After due consideration (and finding enough time on our hands this week), we here at man with black hat have decided to continue what we started with the pilot edition (which explains everything) of this heretofore potential weekly series. But we wanted to begin with hope, in the form of these young ladies at the annual March For Life yesterday. (Thanks, EWTN.) They were among the more than 600,000 demonstrators that the mainstream media did such a fantastic job of pretending were never there.* And on that promising note, we go on with the aforementioned potential.
Here's what's bouncing around the bandwidth of True Believers lately:
• Pope Francis baptized the child of a couple married outside the Church, and Cardinal O'Malley received a blessing from a Protestant minister. Canonist Edward Peters defends the licitness of these actions, and tries to allay any confusion caused by their defenders. Exit question: Does he succeed in ending the confusion over just how confusing this is? We report. You decide. [In the Light of the Law]
• The word on the street is that the apparitions of Medjugorje are "no hoax." Well, not quite. What the starry-eyed promoters won't tell you is that "it is proving difficult for the Church to form a definitive verdict on the supernatural nature of a phenomenon that is ongoing." Duh. So, the burden of proof remains, not with the skeptics (as according to the consistent teaching of the Church, it never is), but with the promoters. [Vatican Insider/La Stampa]
• After taking them to task in an earlier piece, Father Dwight Longnecker now explains why he loves those self-absorbed, promethean, neo-Pelagians otherwise known as "trad Catholics." But take heart, ye faithful remnant, as those stalwart defenders of Truth and Anal Retention will not be fooled so easily. [Standing On My Head]

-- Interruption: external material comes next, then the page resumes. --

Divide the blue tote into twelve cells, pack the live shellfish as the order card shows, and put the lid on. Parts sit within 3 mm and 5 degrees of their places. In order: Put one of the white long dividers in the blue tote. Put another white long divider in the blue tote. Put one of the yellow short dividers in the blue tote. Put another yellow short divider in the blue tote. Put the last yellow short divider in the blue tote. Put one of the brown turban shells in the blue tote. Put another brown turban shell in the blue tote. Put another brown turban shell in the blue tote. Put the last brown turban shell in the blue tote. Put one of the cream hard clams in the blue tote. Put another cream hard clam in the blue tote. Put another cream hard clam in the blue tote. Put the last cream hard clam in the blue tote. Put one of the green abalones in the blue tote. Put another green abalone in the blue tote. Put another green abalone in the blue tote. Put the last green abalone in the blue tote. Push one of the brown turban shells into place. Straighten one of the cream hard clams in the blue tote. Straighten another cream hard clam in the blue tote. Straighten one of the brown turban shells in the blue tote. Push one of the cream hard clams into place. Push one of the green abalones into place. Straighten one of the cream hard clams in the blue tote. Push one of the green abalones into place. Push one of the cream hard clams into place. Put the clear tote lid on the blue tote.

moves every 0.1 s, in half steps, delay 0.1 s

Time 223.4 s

• Deacon Greg Kendra describes how to organize a parish altar server program that is "awesome" in ten easy steps. He left out one, however, which even the Holy See has acknowledged to be a venerable practice: make it an altar BOY program. (The pictures are awesome, too, by the way.) [The Deacon's Bench]
• Kathy Schiffer is drawing a line in the sand, people. She will no longer be singing two particular hymns at Mass, no matter how hard the cantor waves his/her hands (which looks really ridiculous, by the way). One of them is an overly ideological diatribe entitled “Sing a New Church Into Being,” a composition of Benedictine Sister Delores Dufner, distributed by the McDonald's of Catholic hymnody (who else?), Oregon Catholic Press. Some of us prefer the old Church we already have, the one established by ... uh, you know. [Seasons of Grace]
• Meanwhile, in a venue normally devoted to sacred music, Kathleen Pluth and Ben Yanke offer differing views on the wearing of casual clothing at Mass. One cannot help but notice that, in virtually every other area of our lives, the proper form of dress for a particular occasion is rarely if ever a bone of contention. There's a message there somewhere. [The Chant CafĂ©]
• Finally, the head of the Commission of Cardinals appointed to advise Pope Francis has told the German daily newspaper Koelner Stadt-Anzeiger, that they are recommending the creation of a new high-level Vatican dicastery, the Congregation for the Laity. After all, the best way to reform any bureaucracy is always ... more bureaucracy. Then again, even Cardinal Newman once said that “the Church would look foolish” without the laity. We'll see who looks foolish when this is settled. [CatholicCulture.org]
Well, that's our story and we're stickin' to it. Remember to attend Holy Mass this Sunday. Until the next chattel of church chat, stay tuned, and stay in touch.
* FOOTNOTE: In the interest of fairness, both ABC and NBC gave the event a brief mention on their evening news programs. ABC, usually the least biased of the "Big Three," mentioned how the President said (in effect) that a woman had a right to kill her children as part of "reproductive health," but NBC simply reported on what happened. No attempt on the part of either was made to show pro-abortion advocates. We don't know what they did on CBS. Who cares?